In the past some of this was “solved” by doing planning with mathematically pristine objective functions and constraints. While, still very useful, these approaches had the major problem of not dealing well with the rapidly-shifting realities of real supply chains (especially the closer one got to execution). Here things would get increasing chaotic and users would resort to the process euphemistically sometimes called “expediting” and “firefighting.” However, with the advent of AI, it can now look at the complex planning and execution picture and suggest real-time, context-sensitive, Smart Prescriptions™, which guide the user towards optimal outcomes.
All of the aforementioned applications of AI have the advantage that they also continuously learn based on a tight feedback loop between action and outcome. This in turn means that even when there are “phase shifts” in supply chain characteristics, the AI picks it up.
The next level up in human-level pattern-based analysis and action comes from processing human languages. This is where the Large Language Models (LLMs) like ChatGPT are playing a significant role. On the one hand these models enable chat, but if one zooms out a bit, what they fundamentally do is open the world of textual data to be incorporated into supply chain decision making. It turns out that there is a gigantic volume of useful textual information out there, but these could never really be processed at scale. LLM’s change that.
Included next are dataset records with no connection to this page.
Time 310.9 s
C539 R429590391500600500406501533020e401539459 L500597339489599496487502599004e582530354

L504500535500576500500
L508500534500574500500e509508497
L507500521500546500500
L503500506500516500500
For example, supply chain risk data is primarily found in textual sources and for the first time these can be processed, semantically analyzed, classified and applied. This is allowing supply chain risk management to finally be done at scale in a systematic manner. If the last few years have taught us anything, supply chain risk is a critically underemployed capability and is needed now more than ever. Along with the sudden availability of risk-information-at-scale, risk-enabling the “deterministic” side (multi-echelon constrained planning and execution) of this is also needed and being done.
Realizing the Full Benefits of AI in the Supply Chain
AI is significantly changing supply chains and benefiting companies that adopt it effectively. However, this requires a comprehensive change in how modern systems are architected.
This involves combining traditional combinatorial optimization with AI, rethinking the user experience to have a more natural chat-based interface, addressing issues related to AI’s lack of transparency, incorporating AI into the IT infrastructure of supply chain systems for faster results, and building supply chains that consider all the limitations of AI.
Ultimately, we are moving towards developing advanced AI assistants for supply chains that enhance human productivity. These assistants will possess knowledge about general supply chain processes as well as the specific needs of individual users.